THE STATISTICAL NATURE OF THE UPPER CONTINENTAL CRYSTALLINE CRUST DERIVED FROM IN-SITU SEISMIC MEASUREMENTS

In situ measurements in the main borehole of the German continental deep drilling project (KTB) point to the statistical nature of the continental crystalline crust between 286 and 6000 m depth. P-wave, S-wave and density logs display deviations from Gaussian distribution functions that may be partly due to the approximately bimodal nature of the lithology, because the crust consists mainly of metabasites and paragneisses. The autocovariance functions and power spectra of the logs indicate that the velocity and density perturbations have a complex statistical nature, but the autocovariance functions can be approximated by a superposition of two exponential functions with correlation lengths of 1 m and 20 m.
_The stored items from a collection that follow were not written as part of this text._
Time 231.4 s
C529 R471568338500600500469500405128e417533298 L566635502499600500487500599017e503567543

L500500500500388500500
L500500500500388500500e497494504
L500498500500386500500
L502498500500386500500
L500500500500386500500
The associated relative standard deviations for each exponential function are about 3 per cent of the mean for the sonic logs, and nearly 6 per cent of the mean for the density. A vertical seismic profile measured between 3000 and 6000 m depth shows small traveltime fluctuations, which can be explained by a generalization of a recently published scattering theory for transverse wavefield fluctuations to include the case of longitudinal fluctuations. The theory is valid for harmonic scalar plane-wave propagation in random media with isotropic statistics, and scattering mainly in the forward direction. One important theoretical result is that, although longitudinal and transverse autocovariance functions of amplitudes and phases differ, the expectations of their respective autovariances are the same. The observed traveltime fluctuations agree with theoretical predictions based on normally distributed velocity perturbations that are described by the average of the autocovariance functions of the two P-wave logs measured from 286 to 3000 m and between 3000 and 6000 m depth. Owing to the lack of traveltime information that can be averaged, and because the traveltime fluctuations predicted by the theory do not differ sufficiently for 2-D and 3-D random perturbations, no statement can be made on how anisotropic the observed random velocity perturbations are. The observed heterogeneities are, however, consistent with the fact that reflection seismic profiles reveal a nearly transparent upper crystalline crust.